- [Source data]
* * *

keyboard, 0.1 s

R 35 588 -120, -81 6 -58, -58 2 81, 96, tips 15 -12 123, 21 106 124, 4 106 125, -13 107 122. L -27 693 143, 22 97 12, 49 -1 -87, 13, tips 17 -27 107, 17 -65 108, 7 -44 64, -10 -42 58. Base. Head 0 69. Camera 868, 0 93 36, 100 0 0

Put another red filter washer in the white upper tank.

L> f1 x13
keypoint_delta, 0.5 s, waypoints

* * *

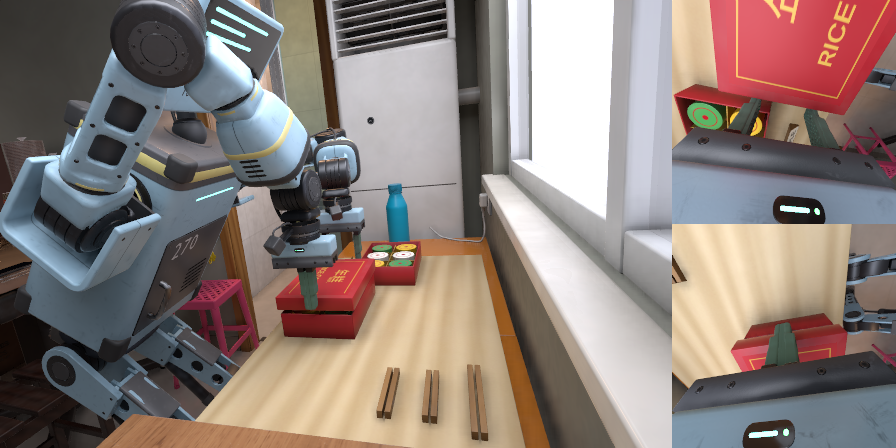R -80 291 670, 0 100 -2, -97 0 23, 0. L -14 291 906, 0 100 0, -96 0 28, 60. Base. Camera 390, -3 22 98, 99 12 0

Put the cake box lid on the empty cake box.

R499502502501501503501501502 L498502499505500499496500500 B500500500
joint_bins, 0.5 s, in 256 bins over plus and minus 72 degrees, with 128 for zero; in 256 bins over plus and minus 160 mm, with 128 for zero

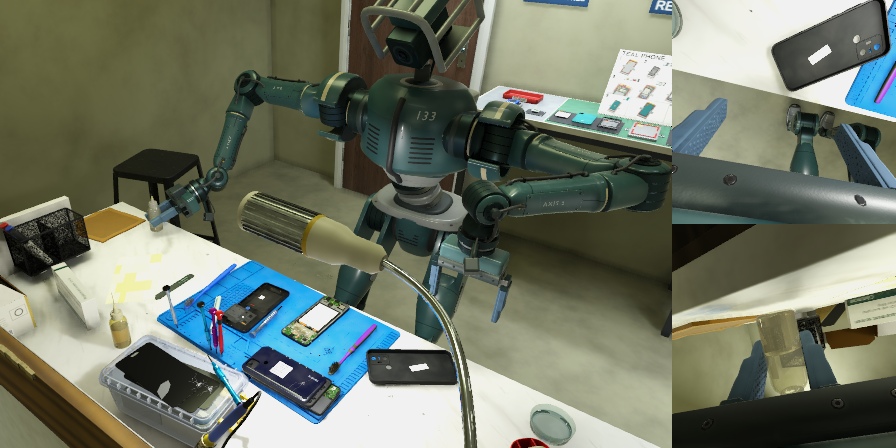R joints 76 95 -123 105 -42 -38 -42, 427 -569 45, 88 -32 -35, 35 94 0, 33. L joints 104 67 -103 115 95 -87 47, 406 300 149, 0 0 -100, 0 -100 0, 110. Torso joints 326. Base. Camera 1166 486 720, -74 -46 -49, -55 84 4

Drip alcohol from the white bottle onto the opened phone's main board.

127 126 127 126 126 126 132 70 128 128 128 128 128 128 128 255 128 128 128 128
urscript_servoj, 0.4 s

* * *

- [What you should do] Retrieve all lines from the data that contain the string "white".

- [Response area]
Put another red filter washer in the white upper tank.
Drip alcohol from the white bottle onto the opened phone's main board.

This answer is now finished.